As an example of the use of facets, `full-time students can take 2 to 6 courses' would be rendered:

full-time students

take: courses | modality: o | quant: 2 to 6

This statement has three facets (separated by `|'), the statement value (courses) plus a modality (optional) and a quantification. If an inconsistent change is made lower in the hierarchy, such as changing the quant to 1, this can be detected in the form of a warning.

Thus, in contrast to some KR systems which would not permit entering an inconsistent statement, CODE4 allows it but can issue a warning, which may be recorded as a flag on the statement that further attention is needed. Later during knowledge reviews, one can ask for all statements flagged with inconsistencies. We have taken this approach because we have found that often as knowledge is emerging, users want to state beliefs that may be inconsistent, and deal with them later, possibly in consultation with others. For our purposes, enforcing literal consistency would prevent many users from entering knowledge at all: imagine if you told someone "you cannot speak unless you are always consistent". CODE4 is intended for capturing knowledge of any quality; hopefully rough knowledge would be later refined.

2.4 Inheritance

In most frame systems, all facets of a slot inherit together.
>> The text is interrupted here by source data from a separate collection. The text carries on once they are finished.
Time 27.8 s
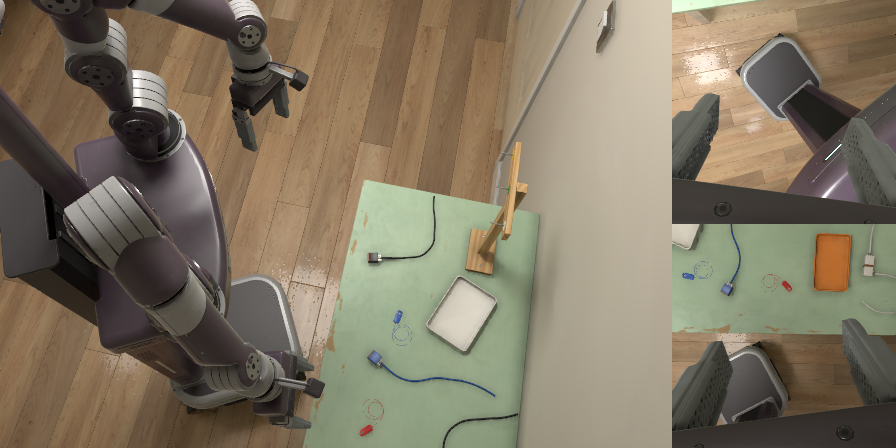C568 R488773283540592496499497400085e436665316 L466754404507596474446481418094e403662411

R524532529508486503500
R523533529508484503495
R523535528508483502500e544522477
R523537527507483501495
We have found such "slot-as-a-whole" inheritance undesirable in many cases, particularly in two main situations: a) during single inheritance when only a part of a statement is changed (e.g., a change in a comment that should inherit); b) during multiple inheritance, where facets may inherit from different parents so that the statement is a hybrid.

CODE4 uses a built-in inheritance rule for the value facet, since it always inherits. However the value may require combining expressions, e.g., the following inheritance structure can be created using a structure called `both of' (a logical `and' for noun phrases) primitive value combining function:

pets cats:

eat: expensive food eat: fish

pet cats

eat: both of (expensive food, fish)

In `pet cats', the value is a hybrid, i.e., it comes from two parents, and a change at `pets', say, will be reflected in `pet cats'. For the other facets, the user may create various other kinds of inheritance behaviour such as inheritance over `part of' (similar to Cyc's "transfers through") links using block computation (section 2.6). Many frame inheritance systems do not have this flexibility.

2.5 ClearTalk, Formality and Informality

If the user wishes, certain syntactic conventions may be used when entering certain expressions; for example, property values and concept names can be restricted to simple noun, verb, or adjectival phrases. These conventions, termed ClearTalk, have the following benefits:

· They allow a statement value to be interpretable as a reference to other concept(s) and hence to be interpretable or formal in the sense that it refers to another concept, thus permitting certain inferences to be made. If the user has so requested, all statement value expressions entered are parsed and if concept(s) exist that correspond to the expression, pointers are automatically placed in the value, rather than the expression itself. What the users sees is the current name of that concept, i.e., the pointer is followed to the concept(s) and the name(s) is shown. As an example of a trivial but important inference, if a concept is subsequently renamed, a commonly needed operation, all references to it will still exist correctly and the new name will appear everywhere. Few systems support renaming, a critical knowledge managment operation.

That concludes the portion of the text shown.